Самое страшное в России – избирательное правосудие





Гости программы «Право на защиту» – члены ОНК Москвы, журналист «Московского комсомольца» Ева Меркачева и ведущий юрист правозащитного движения «Сопротивление» Максим Пешков в студии Радио России рассказали о том, как работают члены московской ОНК и какие проблемы выявляются в столичных следственных изоляторах.
 
Ильмира Маликова: Здравствуйте. У микрофона Ильмира Маликова. Наша программа о работе Общественных наблюдательных комиссий в местах лишения свободы вызвала большой общественный резонанс и даже возникла некоторая дискуссия не только между нами – теми, кто принимал участие в ней, но и между теми, кто слушал ее дома. Одни говорят, что сотрудникам правозащитного движения «Сопротивление», которые отстаивают права жертв криминала, потерпевших, вообще не гоже комментировать тему людей, находящихся в заключении, другие, напротив, разделяя нашу точку зрения, поддерживают нас в стремлении в том, что права человека не могут делиться на права плохих людей и на права хороших. Сегодня члены Общественной наблюдательной комиссии Москвы Ева Меркачева – журналист газеты «Московский комсомолец». Здравствуйте.

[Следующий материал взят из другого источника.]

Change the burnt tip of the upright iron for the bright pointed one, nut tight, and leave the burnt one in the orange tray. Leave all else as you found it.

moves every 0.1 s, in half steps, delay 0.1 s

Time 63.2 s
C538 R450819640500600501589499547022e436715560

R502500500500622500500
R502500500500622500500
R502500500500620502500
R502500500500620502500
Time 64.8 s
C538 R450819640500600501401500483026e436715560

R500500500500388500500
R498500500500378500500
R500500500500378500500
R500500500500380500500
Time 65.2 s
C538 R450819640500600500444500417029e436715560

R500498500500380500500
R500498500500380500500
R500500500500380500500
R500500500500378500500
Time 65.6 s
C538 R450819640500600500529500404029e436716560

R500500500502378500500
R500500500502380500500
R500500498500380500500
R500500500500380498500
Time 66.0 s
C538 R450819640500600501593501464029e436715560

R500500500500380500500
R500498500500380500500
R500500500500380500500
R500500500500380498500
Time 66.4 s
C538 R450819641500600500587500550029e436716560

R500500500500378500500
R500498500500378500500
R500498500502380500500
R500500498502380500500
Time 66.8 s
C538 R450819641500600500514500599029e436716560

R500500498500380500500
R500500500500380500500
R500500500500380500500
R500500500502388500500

Ева Меркачева: Добрый день.

Ильмира Маликова: И Максим Пешков – так же член ОНК, ведущий юрист правозащитного движения «Сопротивление». Здравствуйте.

Максим Пешков: Здравствуйте.

Ильмира Маликова: Вновь мы с вами говорим на эту тему. Давайте сегодня начнем разговор о том, из чего состоит повседневная жизнь лиц, находящихся в следственном изоляторе. Как человек в него попадает?

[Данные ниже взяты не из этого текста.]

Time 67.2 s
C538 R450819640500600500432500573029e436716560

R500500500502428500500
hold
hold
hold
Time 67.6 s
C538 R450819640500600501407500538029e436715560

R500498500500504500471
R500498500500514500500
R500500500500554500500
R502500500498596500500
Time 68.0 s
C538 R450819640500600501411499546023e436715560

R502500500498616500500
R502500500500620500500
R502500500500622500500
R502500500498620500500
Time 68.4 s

Максим Пешков: По решению суда. Но, теоретически, это может произойти и до решения суда. У любого следователя есть протокол задержания в порядке статьи 91 УПК. Этим протоколом следователь может задержать любого человека на 48 часов до судебного решения. В некоторых случаях есть специальные камеры в СИЗО, в Москве это не практикуется. В Москве есть изоляторы временного содержания, которые члены ОНК так же проверяют. После того, как 48 часов прошли, следователь обращается с ходатайством в суд об избрании меры пресечения в виде заключения под стражу. Слушают мнение самого подозреваемого, его защитника, прокурора. После этого суд удаляется в совещательную комнату и выносит решение. После получения на руки этого постановления, человек из ИВС этапируется в СИЗО.

Ильмира Маликова: Ева, члены ОНК практически ежедневно посещают ИВС и СИЗО. Из чего складывается жизнь человека, который там находится?

Ева Меркачева: Жизнь человека, который находится в СИЗО очень скучная, томительная и нудная, потому что этот человек не имеет права практически ни на что. Есть правила внутреннего распорядка, которые говорят ему, во сколько он должен просыпаться, привести в порядок постель, обед, завтрак, ужин и прогулка часовая. Это все на что он может рассчитывать. Ему позволяется пользоваться библиотекой в СИЗО. Как правило, она очень скудная и какой-то толковой литературы в ней нет. Даже, если какие-то книги там есть, для того, чтобы «записаться» туда, пока ему эту книгу принесут, проходит очень много времени. Еще позволяется играть в шашки или нарды. Это весь досуг, который только возможен. Люди в неволе все время находятся в общении между собой. Это тяжело, потому что они все из разных групп общества. Бывает так, что с каким-то бизнесменом оказывается «вор в законе». Такие случаи мы знаем и о них сообщали. Такие вещи случаются.

Ильмира Маликова: А в этих камерах люди сидят по статьям или в хаотическом порядке?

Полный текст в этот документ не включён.